Former United States Deputy Secretary of State Strobe Talbott wrote: "[Trump] is the democratic world's worst nightmare. He has crippled NATO, the North Atlantic community, the European Union and now the G-7. In Putin's zero-sum worldview, that is a dream come true."

== Merkel-Trump stare down photo ==
On 9 June, Angela Merkel posted a photo of the second day of the G7 meeting on her Instagram account; the caption saying "Day two of the G7 summit in Canada: spontaneous meeting between two working sessions". The image shows Merkel with her hands pressed on the table staring down at Trump, who in turn is staring back while sitting with his arms crossed. The image also showed Abe, John Bolton, May, and Macron surrounding the two leaders, although Abe's "look of uncertainty" was notably singled out. The image was taken by German photographer Jesco Denzel. The photo quickly became viral.
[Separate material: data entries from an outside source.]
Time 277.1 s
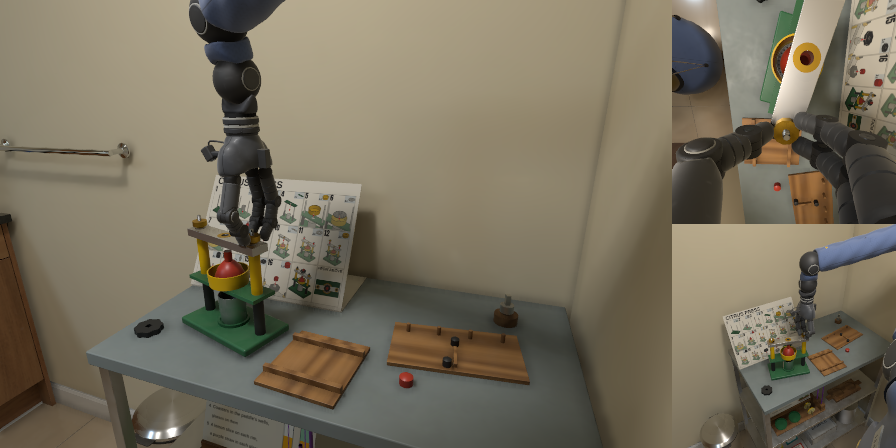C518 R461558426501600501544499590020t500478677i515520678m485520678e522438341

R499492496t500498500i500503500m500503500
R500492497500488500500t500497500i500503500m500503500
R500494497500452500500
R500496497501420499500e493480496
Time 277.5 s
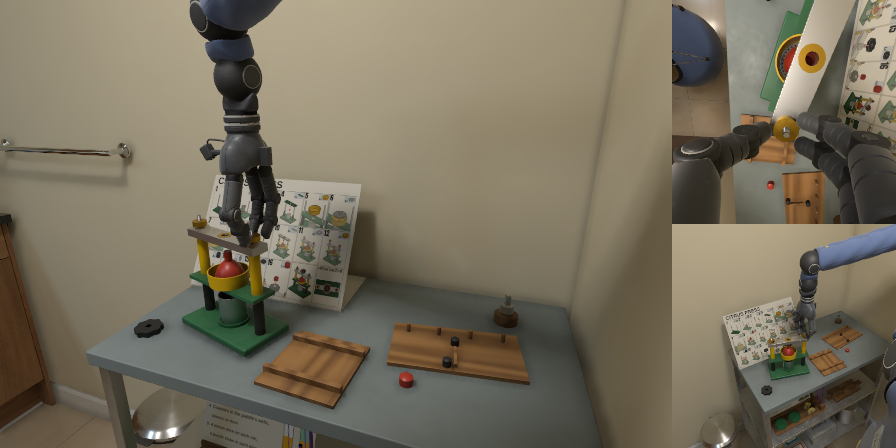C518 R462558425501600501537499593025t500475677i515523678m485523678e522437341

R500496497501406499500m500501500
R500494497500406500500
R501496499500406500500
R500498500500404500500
Some observers described the image as something out of a classical painting, with some Twitter users even parodying the image into a painting. Others used the image as an example to describe the tense G7 meeting, especially with regards to Trump. Similarly, Macron, Trump, Trudeau, Conte, and Abe also released their own photos (through their Twitter accounts or their photographers') of the G7 meeting in the same room but taken at different angles and moments. Trump commented on the viral image, stating that the photo was taken during a discussion that was "unrelated to anything". He further stated that while the image may seem unfriendly, everyone present were "simply talking".